3. Au niveau local et plus général, créer des espaces économiques autonomes par rapport aux Etats-Unis – et cela vaut en premier lieu pour l’Europe [5].

4. Dans ce cadre, en Europe (et ailleurs), refonder le partage des richesses.

5. La mise en place d’une chambre de compensation multilatérale planétaire fondée sur le bancor, signifiant automatiquement la fin de la libre circulation des capitaux et la disparition des paradis fiscaux.

Par ces mesures de stabilisation, le grand tournant aura été amorcé. Celui-ci implique :

– une politique écologique générale contre le réchauffement climatique par une politique de grands travaux de remise en état de la planète dans une perspective de survie de l’espèce humaine à sa surface ;

– une politique de gratuité généralisée (suivant l’exemple du logiciel libre), opérant une « dé-marchandisation » généralisée de l’économie ;

– une redéfinition du rapport entre revenus et travail, tirant les conséquences du replacement de l’homme par la machine (robots pour le travail manuel, logiciels pour le travail intellectuel) réduisant inéluctablement l’emploi tel que nous le concevons actuellement ;

– une redéfinition de la propriété pour la rendre compatible avec la survie de l’espèce dans ses dimensions écologique et économique (qui par exemple abolit l’abusus comme le propose Paul Jorion [6]) ;

– une homogénéisation de la répartition du patrimoine (coefficient de Gini inférieur à 0,2) pour empêcher les goulots d’étranglement économique que sont l’insuffisance du pouvoir d’achat dans la majorité de la population et la déstabilisation du mécanisme de formation des prix par la concentration des capitaux dans une frange minime de la population ;

– une redéfinition des conditions de production économique dans le sens d’une véritable démocratie, impliquant en particulier une démilitarisation de l’organisation du travail au sein des entreprises ;

– une redéfinition du droit social dans le sens d’une véritable protection : pour cela, nous pouvons nous appuyer, comme l’a montré Alain Supiot, sur l’esprit de la déclaration de Philadelphie, qui, après la seconde guerre mondiale, a considéré que la paix durable n’est possible que s’il y avait justice sociale, et que des règles financières et monétaires internationales justes permettent d’assurer la stabilité du monde et des économies [7].

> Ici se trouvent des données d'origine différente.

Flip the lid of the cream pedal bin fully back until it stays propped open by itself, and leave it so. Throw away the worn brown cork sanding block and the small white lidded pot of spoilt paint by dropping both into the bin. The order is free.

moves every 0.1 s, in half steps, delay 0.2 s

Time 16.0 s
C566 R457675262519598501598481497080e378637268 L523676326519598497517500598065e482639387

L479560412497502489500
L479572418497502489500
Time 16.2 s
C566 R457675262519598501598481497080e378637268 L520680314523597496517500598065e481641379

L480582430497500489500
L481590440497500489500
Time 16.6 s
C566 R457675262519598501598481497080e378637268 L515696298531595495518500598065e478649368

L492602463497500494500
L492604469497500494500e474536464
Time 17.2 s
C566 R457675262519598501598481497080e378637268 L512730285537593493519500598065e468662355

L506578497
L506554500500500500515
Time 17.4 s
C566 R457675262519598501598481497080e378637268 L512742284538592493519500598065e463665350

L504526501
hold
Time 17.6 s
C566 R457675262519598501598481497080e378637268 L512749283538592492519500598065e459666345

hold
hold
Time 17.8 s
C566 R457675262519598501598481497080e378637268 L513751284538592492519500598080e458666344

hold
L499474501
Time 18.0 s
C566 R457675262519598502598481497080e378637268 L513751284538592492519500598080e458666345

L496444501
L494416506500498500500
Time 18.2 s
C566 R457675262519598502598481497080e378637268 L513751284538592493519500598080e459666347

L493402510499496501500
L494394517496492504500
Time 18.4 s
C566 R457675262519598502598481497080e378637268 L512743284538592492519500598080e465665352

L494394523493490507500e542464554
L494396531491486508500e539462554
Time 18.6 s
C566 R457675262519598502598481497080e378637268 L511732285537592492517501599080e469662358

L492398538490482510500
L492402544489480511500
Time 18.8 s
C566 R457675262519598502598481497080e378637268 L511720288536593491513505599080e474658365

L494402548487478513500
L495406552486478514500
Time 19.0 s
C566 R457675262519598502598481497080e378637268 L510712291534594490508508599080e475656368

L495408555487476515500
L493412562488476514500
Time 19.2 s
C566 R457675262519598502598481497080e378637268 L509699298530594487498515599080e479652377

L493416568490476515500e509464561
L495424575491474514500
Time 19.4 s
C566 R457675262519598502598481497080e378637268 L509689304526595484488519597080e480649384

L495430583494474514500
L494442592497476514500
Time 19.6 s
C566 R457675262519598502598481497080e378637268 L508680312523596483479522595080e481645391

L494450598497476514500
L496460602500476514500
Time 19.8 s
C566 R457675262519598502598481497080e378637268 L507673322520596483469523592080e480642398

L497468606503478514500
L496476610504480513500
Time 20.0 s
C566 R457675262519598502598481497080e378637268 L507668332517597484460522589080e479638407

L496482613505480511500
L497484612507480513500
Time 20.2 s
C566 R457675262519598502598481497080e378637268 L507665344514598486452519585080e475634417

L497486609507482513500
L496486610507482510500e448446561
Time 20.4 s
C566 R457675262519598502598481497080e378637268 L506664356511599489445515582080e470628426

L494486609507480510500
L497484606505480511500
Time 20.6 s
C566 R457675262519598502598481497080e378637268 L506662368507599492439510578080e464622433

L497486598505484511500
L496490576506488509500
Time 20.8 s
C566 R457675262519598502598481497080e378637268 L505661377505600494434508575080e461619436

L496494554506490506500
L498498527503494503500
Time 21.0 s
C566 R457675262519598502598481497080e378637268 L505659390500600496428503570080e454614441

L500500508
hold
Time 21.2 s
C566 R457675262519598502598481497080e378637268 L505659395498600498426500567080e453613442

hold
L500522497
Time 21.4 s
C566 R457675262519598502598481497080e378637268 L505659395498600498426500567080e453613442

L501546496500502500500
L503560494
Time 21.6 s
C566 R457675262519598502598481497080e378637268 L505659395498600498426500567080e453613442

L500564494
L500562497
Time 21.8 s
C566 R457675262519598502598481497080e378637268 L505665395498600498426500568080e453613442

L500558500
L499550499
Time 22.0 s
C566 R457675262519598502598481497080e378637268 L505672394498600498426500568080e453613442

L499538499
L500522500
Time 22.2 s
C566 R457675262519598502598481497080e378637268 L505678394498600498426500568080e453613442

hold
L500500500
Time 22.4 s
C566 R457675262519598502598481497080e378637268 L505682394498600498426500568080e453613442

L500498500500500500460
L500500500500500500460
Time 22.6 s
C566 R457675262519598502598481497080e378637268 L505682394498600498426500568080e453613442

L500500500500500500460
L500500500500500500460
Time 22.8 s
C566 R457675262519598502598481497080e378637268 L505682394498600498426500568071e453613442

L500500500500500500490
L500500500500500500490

– des indicateurs économiques intégrant dans le calcul des coûts, la destruction de ressources non-renouvelables (externalités négatives) ;

– une prise en compte, au fondement du niveau système, des contraintes écologiques non seulement présentes mais aussi à venir ;

– une redéfinition du développement scientifique et technique en abolissant sa subordination actuelle aux exigences du consumérisme.

Au niveau politique et institutionnel, nous devrons mettre en place la néodémocratie, avec prioritairement :

– des pratiques obligeant le pouvoir à rendre des comptes aux citoyens ;

– la démocratie directe à tous les étages où le nombre n’y constitue pas une contrindication ;

– ainsi que la création d’une chambre de parlement prenant en compte le long terme et la question écologique (parlement du futur de Pierre Rosanvallon [8], parlement des choses de Bruno Latour [9], etc.) et ayant le dernier mot lors du vote des lois.

Tout ceci implique aussi une constitution pour l’économie mondiale (Paul Jorion [10]).

Plus généralement, dans l’ensemble de ses pratiques et décisions, la politique néodémocratique promeut et défend sans concession l’autonomie, l’inventivité, le dire-vrai et les autres conditions fondatrices de la démocratie véritable évoqués plus avant. Cela doit être le cas dans le domaine économique.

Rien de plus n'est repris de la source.